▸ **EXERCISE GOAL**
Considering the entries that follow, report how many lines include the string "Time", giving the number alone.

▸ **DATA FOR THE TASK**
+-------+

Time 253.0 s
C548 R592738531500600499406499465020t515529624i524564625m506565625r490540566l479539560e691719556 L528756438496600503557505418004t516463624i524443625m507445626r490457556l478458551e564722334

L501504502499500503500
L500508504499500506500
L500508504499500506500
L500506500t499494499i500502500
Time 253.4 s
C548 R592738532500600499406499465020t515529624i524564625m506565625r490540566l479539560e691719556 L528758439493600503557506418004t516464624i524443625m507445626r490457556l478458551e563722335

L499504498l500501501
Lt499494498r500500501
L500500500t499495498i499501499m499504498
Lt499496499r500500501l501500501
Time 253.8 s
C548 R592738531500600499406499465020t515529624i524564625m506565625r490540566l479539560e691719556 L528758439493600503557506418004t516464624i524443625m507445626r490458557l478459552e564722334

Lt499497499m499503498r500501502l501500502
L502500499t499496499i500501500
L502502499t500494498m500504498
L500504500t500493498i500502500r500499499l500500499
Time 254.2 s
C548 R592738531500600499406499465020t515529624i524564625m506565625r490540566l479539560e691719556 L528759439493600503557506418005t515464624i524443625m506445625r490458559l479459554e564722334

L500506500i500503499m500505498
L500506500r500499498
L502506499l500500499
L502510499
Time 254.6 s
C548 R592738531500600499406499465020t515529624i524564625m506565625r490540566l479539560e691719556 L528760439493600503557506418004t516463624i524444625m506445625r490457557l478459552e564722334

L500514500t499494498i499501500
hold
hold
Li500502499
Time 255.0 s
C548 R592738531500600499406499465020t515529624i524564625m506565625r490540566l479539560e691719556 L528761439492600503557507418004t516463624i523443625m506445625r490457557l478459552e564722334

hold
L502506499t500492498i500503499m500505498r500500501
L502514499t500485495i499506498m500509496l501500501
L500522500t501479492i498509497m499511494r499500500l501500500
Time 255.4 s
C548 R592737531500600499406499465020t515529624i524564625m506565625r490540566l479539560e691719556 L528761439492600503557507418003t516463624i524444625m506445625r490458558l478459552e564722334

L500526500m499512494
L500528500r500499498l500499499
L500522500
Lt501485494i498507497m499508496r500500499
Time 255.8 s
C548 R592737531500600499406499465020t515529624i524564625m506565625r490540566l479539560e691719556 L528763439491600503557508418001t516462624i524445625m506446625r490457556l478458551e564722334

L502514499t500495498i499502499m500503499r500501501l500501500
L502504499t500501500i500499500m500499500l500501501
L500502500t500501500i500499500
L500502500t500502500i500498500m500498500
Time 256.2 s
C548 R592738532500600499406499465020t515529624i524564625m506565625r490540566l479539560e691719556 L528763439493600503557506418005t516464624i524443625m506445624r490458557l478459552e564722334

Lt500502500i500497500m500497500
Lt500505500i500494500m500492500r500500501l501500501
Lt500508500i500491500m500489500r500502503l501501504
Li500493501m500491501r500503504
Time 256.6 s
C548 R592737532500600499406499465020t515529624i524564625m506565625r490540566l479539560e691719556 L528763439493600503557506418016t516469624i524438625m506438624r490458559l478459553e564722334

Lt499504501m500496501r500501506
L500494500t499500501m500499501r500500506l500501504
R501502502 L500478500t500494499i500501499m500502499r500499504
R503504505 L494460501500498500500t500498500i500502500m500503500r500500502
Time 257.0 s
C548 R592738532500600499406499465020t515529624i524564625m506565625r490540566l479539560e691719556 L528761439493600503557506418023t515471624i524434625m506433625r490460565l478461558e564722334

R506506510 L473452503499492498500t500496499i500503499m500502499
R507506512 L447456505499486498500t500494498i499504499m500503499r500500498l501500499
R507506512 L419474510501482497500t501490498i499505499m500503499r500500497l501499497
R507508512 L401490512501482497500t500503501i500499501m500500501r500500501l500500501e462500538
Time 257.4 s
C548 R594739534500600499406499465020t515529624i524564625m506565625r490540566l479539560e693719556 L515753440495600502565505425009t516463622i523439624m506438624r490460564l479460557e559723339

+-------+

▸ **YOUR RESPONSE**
12